As St. Augustine says, "God is what he has." So God has Being by being (identical to) Being.
God cannot be a being because that implies that he is just one of an actual or possible plurality of beings. God is rather the being who is also Being. God is Being or Existence (Deus est esse), and Existence itself exists. This is why in my book I speak of Existence as the Paradigm Existent.
Thus we have at least two ways of Being, the creaturely way and the divine way. But they are connected: creatures participate in divine Being. Thus we have an analogia entis, not an aequivocatio entis.
Now what could Dale and Alan say in rebuttal of this? They could say that there is no justification, scriptural or philosophical, for thinking of God as an archetype, to use Mascall's word. Thomists typically invoke Exodus 3:14, "I am who am" which suggests to some of us that God is referring to himself as Being itself. In conversation, Dale told me he rejects this reading and said (if I understood him) that the Hebrew just means that God is telling Moses that he is and will remain constant. Dale and Alan could say that the God of the Bible is nothing like a Platonic Form.
Conclusions
1. It is not obvious that God is not a being among beings. (Contra Fr. Kimel)
2. It is not obvious that God is a being among beings. (Contra Drs. Tuggy and Rhoda)

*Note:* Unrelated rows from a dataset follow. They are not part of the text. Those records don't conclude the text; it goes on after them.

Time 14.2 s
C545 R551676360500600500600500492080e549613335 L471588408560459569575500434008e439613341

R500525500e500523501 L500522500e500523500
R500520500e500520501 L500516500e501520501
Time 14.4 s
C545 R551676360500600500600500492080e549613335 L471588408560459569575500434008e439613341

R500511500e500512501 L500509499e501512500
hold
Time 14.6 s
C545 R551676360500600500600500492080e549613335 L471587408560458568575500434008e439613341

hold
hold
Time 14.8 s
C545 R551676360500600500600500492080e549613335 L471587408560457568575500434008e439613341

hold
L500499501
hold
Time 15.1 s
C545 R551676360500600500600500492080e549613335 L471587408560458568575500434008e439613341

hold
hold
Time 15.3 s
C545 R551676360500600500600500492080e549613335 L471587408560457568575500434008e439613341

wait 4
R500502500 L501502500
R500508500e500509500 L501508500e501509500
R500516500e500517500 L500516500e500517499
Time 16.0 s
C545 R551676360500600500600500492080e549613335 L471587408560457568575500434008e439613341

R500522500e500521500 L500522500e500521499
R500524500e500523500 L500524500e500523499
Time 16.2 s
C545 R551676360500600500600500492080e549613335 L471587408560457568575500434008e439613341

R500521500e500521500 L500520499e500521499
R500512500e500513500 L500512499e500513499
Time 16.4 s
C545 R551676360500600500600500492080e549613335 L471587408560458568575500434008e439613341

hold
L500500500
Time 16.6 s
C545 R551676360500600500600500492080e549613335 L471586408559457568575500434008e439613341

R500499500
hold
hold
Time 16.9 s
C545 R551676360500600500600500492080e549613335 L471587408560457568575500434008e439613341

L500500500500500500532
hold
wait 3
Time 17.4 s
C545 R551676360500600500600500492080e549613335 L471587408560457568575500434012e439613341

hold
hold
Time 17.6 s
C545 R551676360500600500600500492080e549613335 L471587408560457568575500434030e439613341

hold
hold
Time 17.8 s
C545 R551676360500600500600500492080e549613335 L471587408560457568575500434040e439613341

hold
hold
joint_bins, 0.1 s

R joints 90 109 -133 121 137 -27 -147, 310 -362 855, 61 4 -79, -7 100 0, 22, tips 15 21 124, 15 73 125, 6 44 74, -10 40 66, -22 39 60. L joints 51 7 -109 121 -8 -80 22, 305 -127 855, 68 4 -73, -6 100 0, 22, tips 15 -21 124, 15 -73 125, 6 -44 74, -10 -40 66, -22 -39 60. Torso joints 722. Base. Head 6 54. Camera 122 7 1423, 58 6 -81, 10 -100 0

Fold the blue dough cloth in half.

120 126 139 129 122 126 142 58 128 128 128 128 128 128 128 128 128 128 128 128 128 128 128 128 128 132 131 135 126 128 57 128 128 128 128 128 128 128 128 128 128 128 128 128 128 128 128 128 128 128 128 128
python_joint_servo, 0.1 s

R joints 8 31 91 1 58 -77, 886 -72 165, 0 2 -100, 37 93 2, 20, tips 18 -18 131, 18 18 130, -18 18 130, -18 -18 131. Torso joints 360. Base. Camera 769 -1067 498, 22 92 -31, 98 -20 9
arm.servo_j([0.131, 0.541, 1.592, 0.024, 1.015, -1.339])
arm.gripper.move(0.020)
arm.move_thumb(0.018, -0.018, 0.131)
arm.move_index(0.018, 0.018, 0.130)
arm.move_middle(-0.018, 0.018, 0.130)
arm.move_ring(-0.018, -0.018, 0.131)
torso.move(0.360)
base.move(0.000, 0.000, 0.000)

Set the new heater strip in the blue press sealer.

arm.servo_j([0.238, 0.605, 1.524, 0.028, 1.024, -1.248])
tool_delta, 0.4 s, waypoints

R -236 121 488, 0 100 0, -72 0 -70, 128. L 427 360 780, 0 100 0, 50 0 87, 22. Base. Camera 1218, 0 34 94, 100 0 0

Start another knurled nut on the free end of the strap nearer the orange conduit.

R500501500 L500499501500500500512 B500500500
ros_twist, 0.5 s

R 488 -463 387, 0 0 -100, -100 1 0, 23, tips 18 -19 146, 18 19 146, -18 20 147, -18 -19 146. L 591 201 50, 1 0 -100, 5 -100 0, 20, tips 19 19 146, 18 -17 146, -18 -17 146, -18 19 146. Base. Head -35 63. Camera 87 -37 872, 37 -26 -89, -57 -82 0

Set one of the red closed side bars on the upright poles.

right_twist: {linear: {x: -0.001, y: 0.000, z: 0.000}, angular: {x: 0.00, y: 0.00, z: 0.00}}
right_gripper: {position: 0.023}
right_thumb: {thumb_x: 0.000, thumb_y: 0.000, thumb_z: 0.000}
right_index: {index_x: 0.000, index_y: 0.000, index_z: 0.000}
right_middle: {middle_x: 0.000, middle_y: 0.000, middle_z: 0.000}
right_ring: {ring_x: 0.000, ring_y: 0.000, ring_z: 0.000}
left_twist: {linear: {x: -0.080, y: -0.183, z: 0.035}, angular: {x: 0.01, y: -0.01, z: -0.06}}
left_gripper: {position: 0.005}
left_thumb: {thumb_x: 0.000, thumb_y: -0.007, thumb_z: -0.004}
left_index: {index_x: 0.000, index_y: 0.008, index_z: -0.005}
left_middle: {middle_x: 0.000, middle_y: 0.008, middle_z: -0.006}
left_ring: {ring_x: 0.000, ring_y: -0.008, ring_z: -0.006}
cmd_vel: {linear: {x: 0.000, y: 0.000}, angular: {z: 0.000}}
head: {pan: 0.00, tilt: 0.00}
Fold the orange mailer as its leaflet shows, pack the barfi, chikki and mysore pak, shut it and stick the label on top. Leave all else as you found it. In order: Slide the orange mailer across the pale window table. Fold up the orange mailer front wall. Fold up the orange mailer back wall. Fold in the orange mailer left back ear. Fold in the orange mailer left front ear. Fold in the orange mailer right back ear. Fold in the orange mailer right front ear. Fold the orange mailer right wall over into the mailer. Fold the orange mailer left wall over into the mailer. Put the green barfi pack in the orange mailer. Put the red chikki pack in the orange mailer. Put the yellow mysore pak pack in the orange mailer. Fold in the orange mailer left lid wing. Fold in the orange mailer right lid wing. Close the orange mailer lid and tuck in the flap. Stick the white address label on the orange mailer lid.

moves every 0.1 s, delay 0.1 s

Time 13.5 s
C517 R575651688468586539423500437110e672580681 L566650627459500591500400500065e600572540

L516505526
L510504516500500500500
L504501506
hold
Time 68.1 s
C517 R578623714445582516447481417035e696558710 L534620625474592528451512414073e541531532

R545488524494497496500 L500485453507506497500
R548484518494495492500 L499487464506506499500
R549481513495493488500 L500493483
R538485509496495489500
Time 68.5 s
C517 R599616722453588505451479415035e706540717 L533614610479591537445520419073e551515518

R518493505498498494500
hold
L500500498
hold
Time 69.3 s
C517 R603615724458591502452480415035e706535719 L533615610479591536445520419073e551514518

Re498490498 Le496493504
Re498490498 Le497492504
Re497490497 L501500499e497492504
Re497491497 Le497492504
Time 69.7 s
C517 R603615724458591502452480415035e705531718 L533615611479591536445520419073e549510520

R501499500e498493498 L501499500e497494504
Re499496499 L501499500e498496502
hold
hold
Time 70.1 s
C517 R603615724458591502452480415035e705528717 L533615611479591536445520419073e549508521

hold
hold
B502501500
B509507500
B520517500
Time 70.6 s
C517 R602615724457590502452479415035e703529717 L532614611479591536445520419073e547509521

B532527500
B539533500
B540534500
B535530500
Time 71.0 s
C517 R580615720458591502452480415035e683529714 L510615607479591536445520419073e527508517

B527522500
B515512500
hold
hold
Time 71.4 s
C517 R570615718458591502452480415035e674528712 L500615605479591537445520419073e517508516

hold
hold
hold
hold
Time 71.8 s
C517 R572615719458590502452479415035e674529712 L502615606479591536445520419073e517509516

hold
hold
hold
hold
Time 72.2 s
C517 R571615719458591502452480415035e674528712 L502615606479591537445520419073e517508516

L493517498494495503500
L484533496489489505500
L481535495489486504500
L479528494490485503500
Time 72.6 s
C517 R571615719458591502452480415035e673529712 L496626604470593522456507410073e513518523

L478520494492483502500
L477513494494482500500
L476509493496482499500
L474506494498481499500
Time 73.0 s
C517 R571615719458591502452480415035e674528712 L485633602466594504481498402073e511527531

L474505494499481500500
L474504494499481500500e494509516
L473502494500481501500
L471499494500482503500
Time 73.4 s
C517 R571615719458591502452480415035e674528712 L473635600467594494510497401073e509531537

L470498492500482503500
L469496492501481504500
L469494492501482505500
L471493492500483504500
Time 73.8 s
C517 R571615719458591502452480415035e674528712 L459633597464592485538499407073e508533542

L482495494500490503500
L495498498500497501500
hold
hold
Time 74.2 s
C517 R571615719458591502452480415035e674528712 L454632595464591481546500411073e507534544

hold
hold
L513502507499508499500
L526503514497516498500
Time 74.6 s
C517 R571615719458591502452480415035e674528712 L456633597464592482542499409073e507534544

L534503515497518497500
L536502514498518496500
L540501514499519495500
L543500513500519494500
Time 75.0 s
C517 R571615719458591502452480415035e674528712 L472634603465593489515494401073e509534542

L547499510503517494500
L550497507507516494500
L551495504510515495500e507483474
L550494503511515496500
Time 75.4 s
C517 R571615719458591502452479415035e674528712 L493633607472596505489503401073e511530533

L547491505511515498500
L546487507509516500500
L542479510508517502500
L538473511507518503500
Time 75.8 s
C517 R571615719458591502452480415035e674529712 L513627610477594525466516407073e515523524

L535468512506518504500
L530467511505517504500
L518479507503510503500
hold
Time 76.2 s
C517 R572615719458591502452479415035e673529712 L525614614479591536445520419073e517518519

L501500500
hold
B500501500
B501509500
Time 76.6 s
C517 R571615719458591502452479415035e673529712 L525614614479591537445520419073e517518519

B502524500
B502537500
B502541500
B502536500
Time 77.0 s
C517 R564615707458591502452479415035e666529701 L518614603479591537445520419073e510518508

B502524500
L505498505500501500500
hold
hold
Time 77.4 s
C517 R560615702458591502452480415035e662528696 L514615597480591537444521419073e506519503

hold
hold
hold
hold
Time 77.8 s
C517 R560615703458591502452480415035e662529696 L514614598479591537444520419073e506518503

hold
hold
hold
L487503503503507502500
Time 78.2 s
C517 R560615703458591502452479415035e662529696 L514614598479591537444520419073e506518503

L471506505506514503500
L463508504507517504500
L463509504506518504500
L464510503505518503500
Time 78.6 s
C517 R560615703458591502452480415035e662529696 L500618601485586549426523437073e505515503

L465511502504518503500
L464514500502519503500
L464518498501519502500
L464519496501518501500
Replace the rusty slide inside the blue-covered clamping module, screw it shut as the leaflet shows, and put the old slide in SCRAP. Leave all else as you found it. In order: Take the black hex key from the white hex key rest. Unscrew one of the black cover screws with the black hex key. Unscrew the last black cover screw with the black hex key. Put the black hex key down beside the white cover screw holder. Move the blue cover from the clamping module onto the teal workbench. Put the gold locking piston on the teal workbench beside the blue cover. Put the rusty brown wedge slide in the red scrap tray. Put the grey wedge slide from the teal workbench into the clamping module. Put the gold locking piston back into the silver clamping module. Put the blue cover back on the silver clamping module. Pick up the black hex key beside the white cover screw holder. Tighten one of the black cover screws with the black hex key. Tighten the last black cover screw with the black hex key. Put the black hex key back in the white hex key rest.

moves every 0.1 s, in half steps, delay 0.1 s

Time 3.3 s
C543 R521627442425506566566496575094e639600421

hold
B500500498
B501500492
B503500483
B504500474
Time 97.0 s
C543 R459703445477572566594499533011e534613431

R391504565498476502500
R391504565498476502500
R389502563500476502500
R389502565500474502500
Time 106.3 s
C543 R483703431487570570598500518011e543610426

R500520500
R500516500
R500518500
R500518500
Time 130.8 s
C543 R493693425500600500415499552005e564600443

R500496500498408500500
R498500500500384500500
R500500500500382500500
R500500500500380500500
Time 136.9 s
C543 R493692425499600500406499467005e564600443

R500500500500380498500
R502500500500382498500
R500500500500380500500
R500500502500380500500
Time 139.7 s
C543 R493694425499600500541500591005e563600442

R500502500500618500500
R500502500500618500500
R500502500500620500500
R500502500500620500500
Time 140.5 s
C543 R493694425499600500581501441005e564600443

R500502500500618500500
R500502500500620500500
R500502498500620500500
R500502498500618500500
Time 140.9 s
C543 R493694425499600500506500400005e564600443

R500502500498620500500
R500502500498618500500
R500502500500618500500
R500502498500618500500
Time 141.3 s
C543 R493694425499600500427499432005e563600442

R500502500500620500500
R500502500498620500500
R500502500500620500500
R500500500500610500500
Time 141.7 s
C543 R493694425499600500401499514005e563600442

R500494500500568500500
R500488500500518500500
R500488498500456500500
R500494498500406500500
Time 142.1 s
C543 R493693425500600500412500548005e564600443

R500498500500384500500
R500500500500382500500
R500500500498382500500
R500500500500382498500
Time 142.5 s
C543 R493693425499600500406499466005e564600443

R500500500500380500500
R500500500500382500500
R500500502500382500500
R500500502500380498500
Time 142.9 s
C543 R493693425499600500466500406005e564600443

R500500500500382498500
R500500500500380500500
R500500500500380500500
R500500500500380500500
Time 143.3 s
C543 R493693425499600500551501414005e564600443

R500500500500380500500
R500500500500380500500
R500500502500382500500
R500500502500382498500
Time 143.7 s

3. In general, "It ain't obvious what's obvious." (Hilary Putnam) Leastways, not in philosophy.
4. For Dale and Alan, God is a being among beings in the precise sense I attached to that phrase in my first post in this series. They are mistaken if they think that can show that God is not a being among beings by making such obvious points as that God creates everything distinct from himself or that God is unique or that God has properties that nothing else has, or that God is a metaphysically necessary being, etc. Those sorts of points are logically consistent with God's being a being among beings.
5. 'Being among beings' is a technical phrase; it doesn't mean whatever one wants it to mean. Nor is it a 'dirty' or pejorative phrase. It is not a 'kosher' move in a philosophical discussion, once a term or phrase has been defined, to ignore the definition and use it in some other sense.
6. The question whether God is a being among beings or rather ipsum esse subsistens is a very difficult one with no easy answer.
7. The question cannot be answered apart from a deep-going inquiry into general metaphysics. One has to tackle head-on such questions as What is existence? What are properties? What is property-possession? What is creation? What is the difference between primary and secondary causation and how are they related? and plenty of others besides.
8. It may well be that the problem whether or not God is being among beings is insoluble, a genuine aporia, and that the arguments on both sides cancel out.